[PATCH] rewritten gsm 7 bit encoding

List overview All Threads
Download

newer

older

[PATCH] * rewrite GSM 7bit default...

[PATCH] * rewrite...

Nico Golde

8 Jul 2010 8 Jul '10

5:56 p.m.

Hi, I've rewritten the GSM 7 bit default encoding as the current implementation results in wrong encoding for certain characters, e.g. '@'. The septet packing lacked the lookup and this only worked for characters that had a 1-1 mapping between their ascii value and the default alphabet table. I introduced a lookup table and now do the character translation before packing the data. Patch is attached.

I guess the decoding needs to be rewritten as well and I may provide a patch for that in the future as well. For now the encoding produced enough headaches for me :)

I adjusted the copyright stanza in these files but I'm not completely sure if this is appropriate or not, so feel free to remove, I won't be offended :)

Cheers Nico

Show replies by date

Holger Freyther

8 Jul 8 Jul

6:25 p.m.

On 07/08/2010 11:56 PM, Nico Golde wrote:

...

I adjusted the copyright stanza in these files but I'm not completely sure if this is appropriate or not, so feel free to remove, I won't be offended :)

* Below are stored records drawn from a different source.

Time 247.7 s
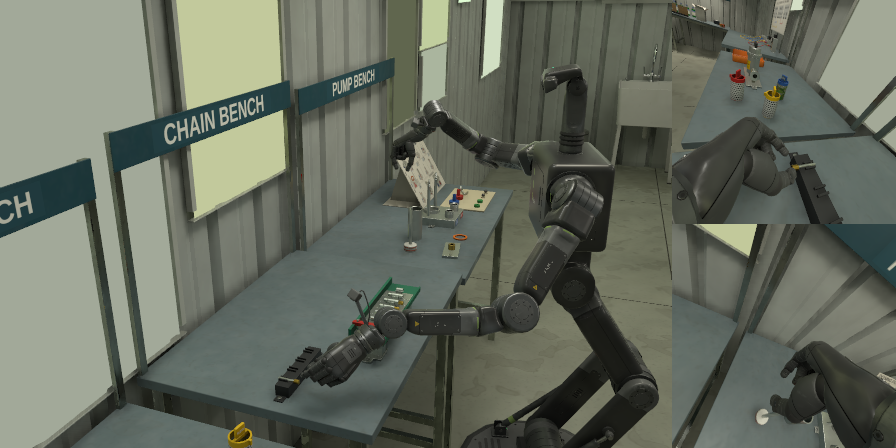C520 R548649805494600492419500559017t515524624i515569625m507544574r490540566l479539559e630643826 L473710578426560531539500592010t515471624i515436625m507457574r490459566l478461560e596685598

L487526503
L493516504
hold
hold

The rule of thumb I heard is that anything above four lines of code is copyrightable, so your addition is totally fine!

I do have two nitpicks though. We do not indent the case labels inside a switch statement and the other is more important to me, and might ask you to write a decoder, could you please update the encoding/decoding and add the string that could not be decoded by the current code?

thanks

Nico Golde

8:45 p.m.

Hi, * Holger Freyther zecke@selfish.org [2010-07-08 20:04]:

...

On 07/08/2010 11:56 PM, Nico Golde wrote:

...
I adjusted the copyright stanza in these files but I'm not completely sure if this is appropriate or not, so feel free to remove, I won't be offended :)

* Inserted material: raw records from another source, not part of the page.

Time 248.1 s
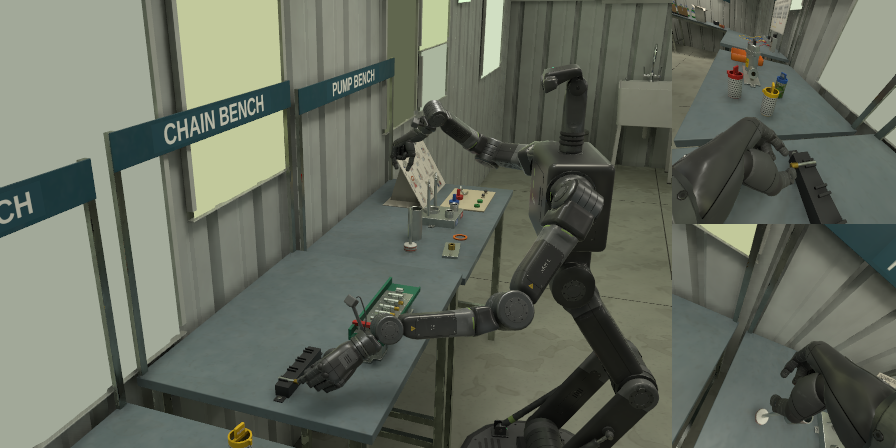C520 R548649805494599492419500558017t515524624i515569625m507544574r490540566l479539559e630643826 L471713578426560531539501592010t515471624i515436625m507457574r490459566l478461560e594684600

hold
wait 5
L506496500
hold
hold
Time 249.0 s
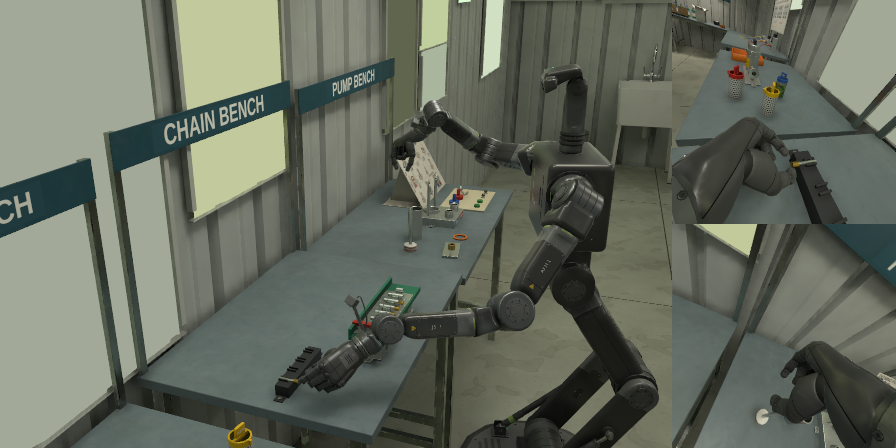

The rule of thumb I heard is that anything above four lines of code is copyrightable, so your addition is totally fine!

Ok.

...

I do have two nitpicks though. We do not indent the case labels inside a switch statement

Fixed, attached.

...

and the other is more important to me, and might ask you to write a decoder, could you please update the encoding/decoding and add the string that could not be decoded by the current code?

I felt this was coming :) I didn't write the decoder yet as it was quite time consuming already to go through the encoding process and I personally didn't need the decoding yet. But I agree, of course a decoder that fits the encoder is necessary (even though what could be properly decoded before also can be properly decoded now, no change for this). And I'm also willing to write it as soon as I have more time.

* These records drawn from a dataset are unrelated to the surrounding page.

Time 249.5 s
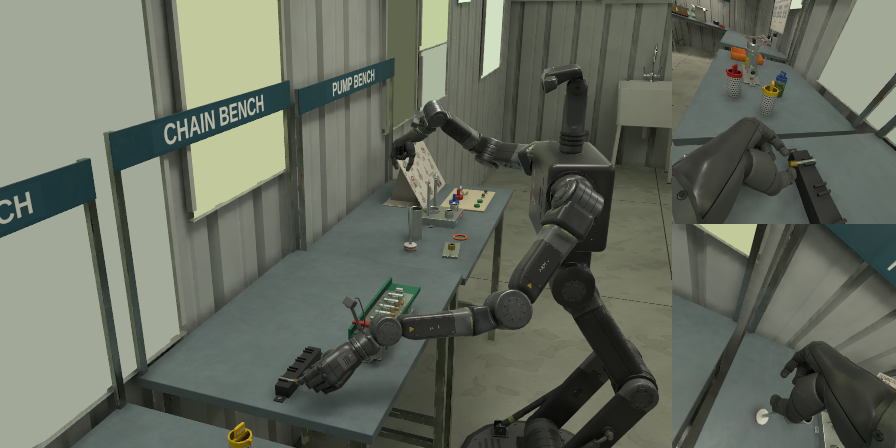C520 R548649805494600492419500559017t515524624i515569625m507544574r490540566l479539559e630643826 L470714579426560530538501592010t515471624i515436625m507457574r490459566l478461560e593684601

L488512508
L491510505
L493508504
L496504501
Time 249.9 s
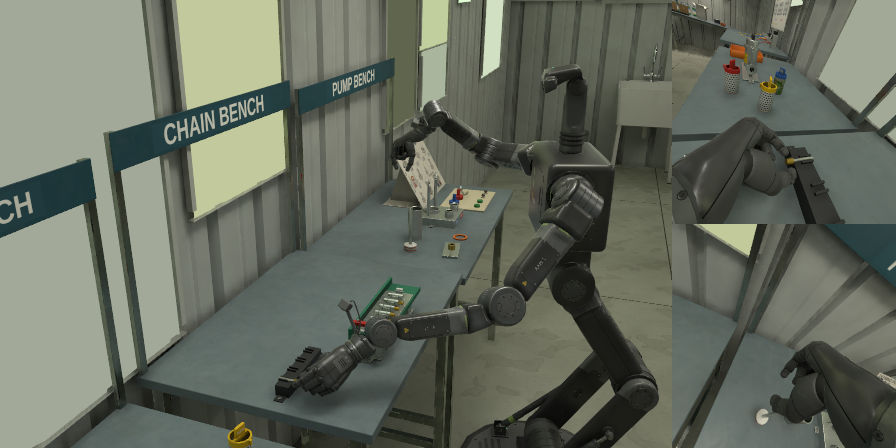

As a string my example was '@' which should be encoded as 00 (1 byte hex) but is encoded as 40 instead by the current code.

Cheers Nico

Sylvain Munaut

10:58 p.m.

...

(even though what could be properly decoded before also can be properly decoded now, no change for this).

Well, I think that before

encode(decode(x)) == x

because the 'errors' matched in encode and decode. Therefore message sent from GSM to GSM actually worked fine and only if you involved the VTY interface then it failed.

But if they don't match anymore, then VTY -> GSM will work but GSM -> GSM will be broken.

Sylvain

Holger Hans Peter Freyther

9 Jul 9 Jul

11:19 a.m.

On 07/09/2010 04:58 AM, Sylvain Munaut wrote:

...

...
(even though what could be properly decoded before also can be properly decoded now, no change for this).

Well, I think that before

encode(decode(x)) == x

Hi all,

if the decoder is too much work right now, you can change the test to only test encoding. So make it encode(x) == expected_result and add one test case for the string that was failing, convert the old decoding to decode(x) == expected_result as well. and you might feel like adding an expected failure (because the code is missing).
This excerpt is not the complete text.